Help the children and tell them how to form the line.
Input
The single line of the input contains two integers n and m (1 ≤ n, m ≤ 100), separated by a space.
Output
Print a line of n + m characters. Print on the i-th position of the line character "B", if the i-th position of your arrangement should have a boy and "G", if it should have a girl.
Of course, the number of characters "B" should equal n and the number of characters "G" should equal m. If there are multiple optimal solutions, print any of them.
Sample Input
3 3
GBGBGB
4 2
BGBGBB
Hint
In the first sample another possible answer is BGBGBG.
In the second sample answer BBGBGB is also optimal.

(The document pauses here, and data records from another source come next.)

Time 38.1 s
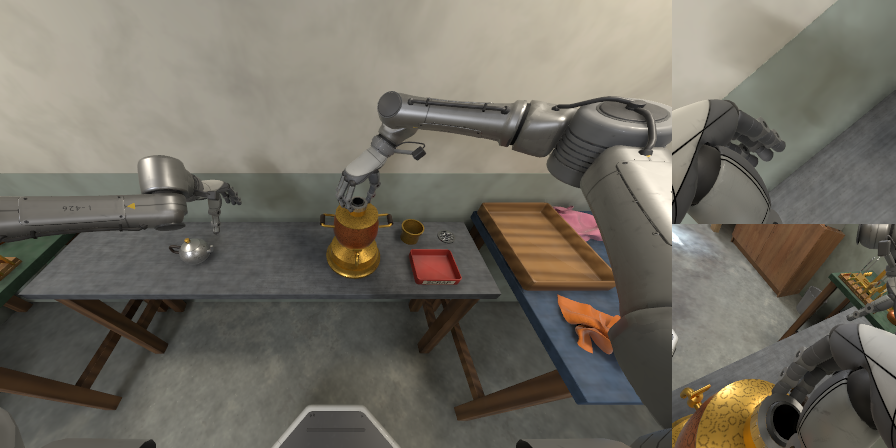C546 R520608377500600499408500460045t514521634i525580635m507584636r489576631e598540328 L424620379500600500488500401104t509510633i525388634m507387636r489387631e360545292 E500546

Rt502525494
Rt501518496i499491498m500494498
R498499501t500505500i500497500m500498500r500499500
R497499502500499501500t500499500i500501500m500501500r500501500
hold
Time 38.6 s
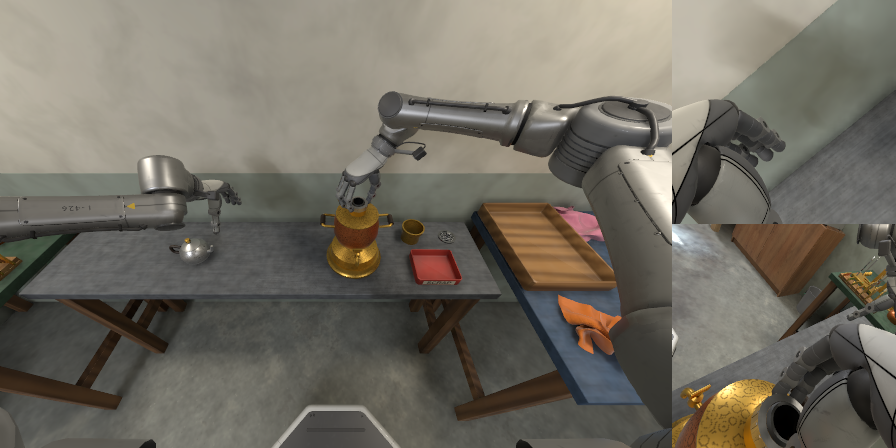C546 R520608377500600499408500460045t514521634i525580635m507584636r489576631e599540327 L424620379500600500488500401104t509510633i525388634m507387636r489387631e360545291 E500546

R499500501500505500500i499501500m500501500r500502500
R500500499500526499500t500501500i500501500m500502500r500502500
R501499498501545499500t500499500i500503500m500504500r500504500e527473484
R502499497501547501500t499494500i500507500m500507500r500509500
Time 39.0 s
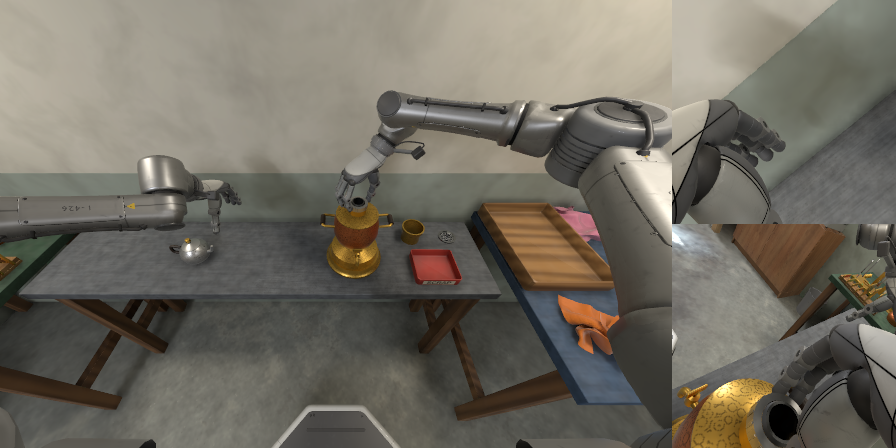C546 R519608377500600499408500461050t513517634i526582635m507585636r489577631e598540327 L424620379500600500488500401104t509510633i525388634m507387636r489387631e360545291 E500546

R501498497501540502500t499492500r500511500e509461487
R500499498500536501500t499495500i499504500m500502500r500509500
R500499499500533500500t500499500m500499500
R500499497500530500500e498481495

题意:有N个男的M个女的站成一排,输出男女相邻的数量最大的排列方式。
水题。。。
#include<stdio.h>
#include<queue>
#include<cstring>
#include<iostream>
#include<cmath>
#include<algorithm>
#include<assert.h>
#include<stdlib.h>
#include<time.h>
#include<stack>
#include<vector>
#include<map>
#include<set>
#include<fstream>
#define pi acos(-1.0)
#define INF 0x3f3f3f3f
#define debug printf("---------------\n");
using namespace std;
int main()
{
freopen("input.txt", "r", stdin);
freopen("output.txt", "w", stdout);
int n,m;
scanf("%d%d",&n,&m);
if(n>m)
{
while(n||m)
{
if(n)
{
printf("B");
n--;
}
if(m)
{
printf("G");
m--;
}
}
}
else
{
while(n||m)
{
if(m)
{
printf("G");
m--;
}
if(n)
{
printf("B");
n--;
}
}
}
return 0;
}